Mesoblast (ASX:MSB) says it has completed enrolment in a phase 3 clinical trial evaluating a single intra-discal injection of its allogeneic mesenchymal precursor cell (MPC) product candidate MPC-06-ID in patients with chronic low back pain due to degenerative disc disease.
MPC-06-ID is being evaluated to determine whether it can alleviate pain and improve function in patients who do not receive adequate relief from the current standard of care therapies such as nonsteroidal anti-inflammatory drugs, epidural steroid injections or opioids.
The 2:1 randomised, placebo-controlled phase 3 trial (NCT02412735) enrolled 404 patients across 48 centres in the US and Australia.
The company said the trial's primary endpoint is in line with written guidance from the US FDA in support of product registration. It specifies: use of a composite measurement showing significant clinical improvement in pain and function at both 12 and 24 months; pre-specified thresholds for determining significant improvement in pain (50 percent decrease in Visual Analog Score) and function (15-point improvement in Oswestry Disability Index); and, patients who undergo additional interventions at the treated level are considered treatment failures.

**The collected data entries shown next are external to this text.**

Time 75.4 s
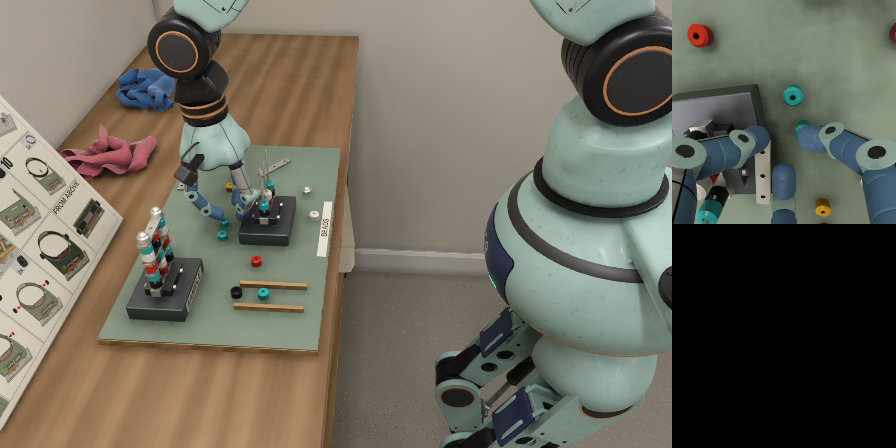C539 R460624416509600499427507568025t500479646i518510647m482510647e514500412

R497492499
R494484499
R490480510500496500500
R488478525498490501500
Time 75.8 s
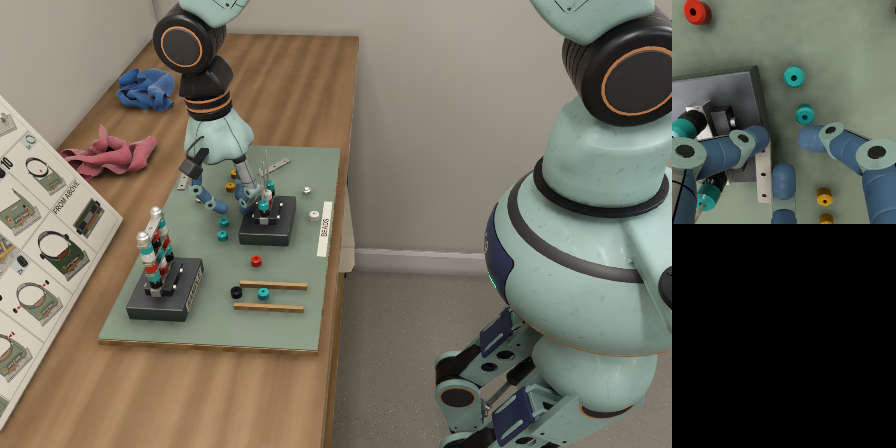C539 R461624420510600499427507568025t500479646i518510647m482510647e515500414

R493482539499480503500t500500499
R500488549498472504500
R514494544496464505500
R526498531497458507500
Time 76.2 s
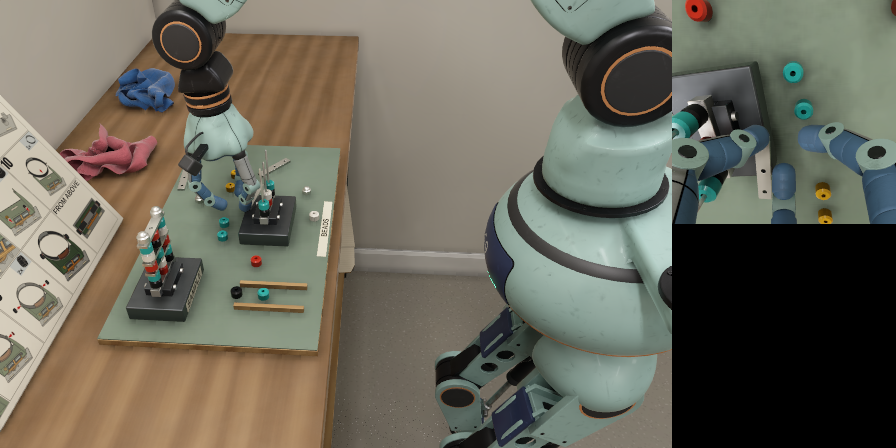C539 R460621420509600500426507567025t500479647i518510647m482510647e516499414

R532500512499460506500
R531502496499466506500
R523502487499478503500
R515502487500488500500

According to the company, phase 2 results in 100 patients showed that a single intra-discal injection of MPC-06-ID alleviated pain and improved function for up to three years in patients whose symptoms were not adequately treated with current standard of care therapies.
“There is an urgent need to provide an effective treatment for patients suffering from chronic low back pain due to degenerative disc disease, a population which today accounts for 50% of prescription opioid usage. If the Phase 3 results demonstrate durable improvement in pain and function, MPC-06-ID has the potential to make a major difference in patients with this serious medical condition,” said Mesoblast CEO Dr Silviu Itescu.